Saturday, November 3, 2007

Anita Mercier Tells The Life of a Cellist

Forthcoming from Ashgate Press

Guilhermina Suggia: The Life of a Cellist
by Anita Mercier

Born in 1885 in Porto, Portugal, to a middle-class musical family, Guilhermina Suggia began playing cello at the age of five. A child prodigy, she was already a seasoned performer when she won a scholarship to study with Julius Klengel in Leipzig at the age of sixteen. Suggia lived in Paris with fellow cellist Pablo Casals for several years before World War I; it was a professional and personal partnership that was as stormy as it was unconventional. When they separated, Suggia moved to London, where she built a spectacularly successful solo career. Suggia’s virtuosity and musicianship, along with the magnificent style and stage presence famously captured in Augustus John’s portrait, made her one of the most sought-after concert artists of her day. In 1927 she married Dr. José Casimiro Carteado Mena and settled down to a comfortable life divided between Portugal and England.

Throughout the 1930s, Suggia remained one of the most respected musicians in Europe. She partnered on stage with many famous instrumentalists and conductors and completed numerous BBC broadcasts. The war years kept her at home in Portugal, where she focused on teaching, but she returned to England directly after the war and resumed performing. When Suggia died in 1950, her will provided for the establishment of several scholarship funds for young cellists, including England's prestigious Suggia Gift.

Mercier's study of Suggia's letters and other writings reveal an intelligent, warm and generous character, an artist who was enormously dedicated, knowledgeable and self-disciplined. Suggia was one of the first women to make a career of playing the cello at a time when prejudice against women who played this traditionally 'masculine' instrument was still strong. A role model for many other musicians, she was herself a fearless pioneer.

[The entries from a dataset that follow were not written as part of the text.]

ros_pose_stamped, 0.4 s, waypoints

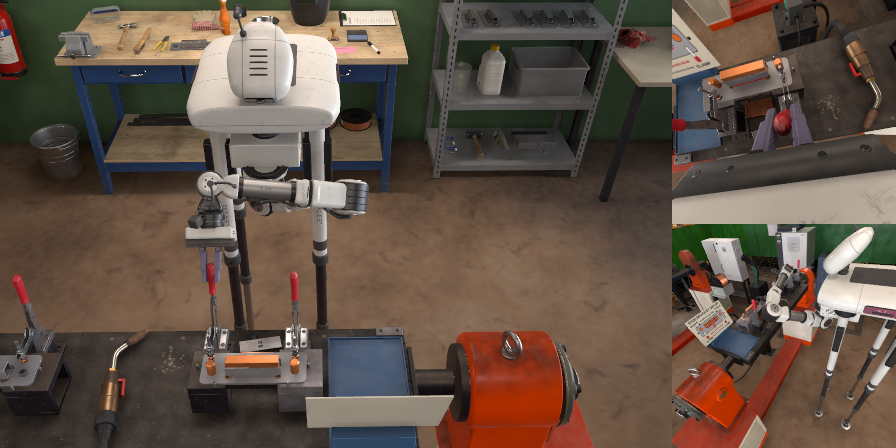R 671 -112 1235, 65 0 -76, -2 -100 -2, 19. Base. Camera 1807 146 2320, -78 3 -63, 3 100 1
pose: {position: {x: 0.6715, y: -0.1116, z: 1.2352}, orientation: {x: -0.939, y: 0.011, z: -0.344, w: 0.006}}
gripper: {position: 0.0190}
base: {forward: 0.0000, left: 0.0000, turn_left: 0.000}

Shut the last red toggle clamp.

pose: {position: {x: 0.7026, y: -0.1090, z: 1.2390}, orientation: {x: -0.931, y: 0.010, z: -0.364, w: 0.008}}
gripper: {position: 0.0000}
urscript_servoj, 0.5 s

Guilhermina Suggia: The Life of a Cellist will be published by Ashgate Publishing in 2008.

Friday, November 2, 2007

Poetry in Translation


The Juilliard Orchestra performance at Avery Fisher Hall on November 7 features Symphony No. 0 by Alfred Schnittke. Poems by Joseph Brodsky and Starets Siluan as well as the notes from the Dresden Philharmonic are translated by faculty member Harold Slamovitz for the Lincoln Center Playbill.

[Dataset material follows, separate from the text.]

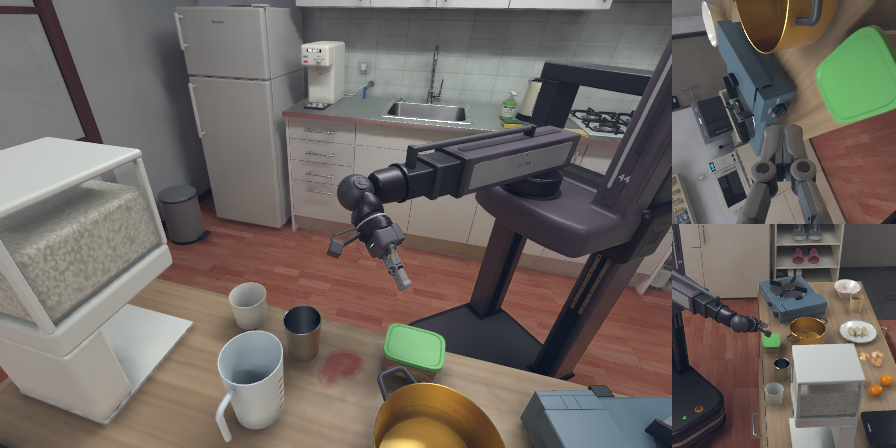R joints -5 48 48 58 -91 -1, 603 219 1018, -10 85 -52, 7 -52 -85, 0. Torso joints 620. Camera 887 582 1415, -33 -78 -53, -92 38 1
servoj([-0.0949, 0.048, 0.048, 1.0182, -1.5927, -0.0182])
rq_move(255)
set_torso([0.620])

The Juilliard Percussion Ensemble recently performed Kaija Saariaho’s Trois Rivières. Harold’s translation of poetry by Li Po for the piece (see below) also appeared in the October issue of Lincoln Center’s Playbill.

Moonlit Night on the River

Softly the breeze rises on the river,
Sadly the trees shiver near the lake.

I go up to the prow in the calm, beautiful night.

The mats are spread out and the boat springs lightly forward.

The moon follows the fleeing of the dark mountains,

The water flows with the blue sky,

As deeply, upside down, as the celestial sky.

Nothing is visible, only the blended shadow of tree and cloud.

The road of return is long, long;

The immensity of the river is sad, sad.

I am alone, the orchid flowers disappear,

The song of the fisherman recalls my sadness.

The steep detour hides the shore behind,

The pale sand shows a reef in front.

I think of you, Lord, my sight no longer reaches you,

And my vision, lost in the distance muses on my regret.




Also known as Li Po, Li Bai is one of the most celebrated poets of the golden age of Chinese poetry. He lived in the first half of the 8th century, during the T’ang Dynasty.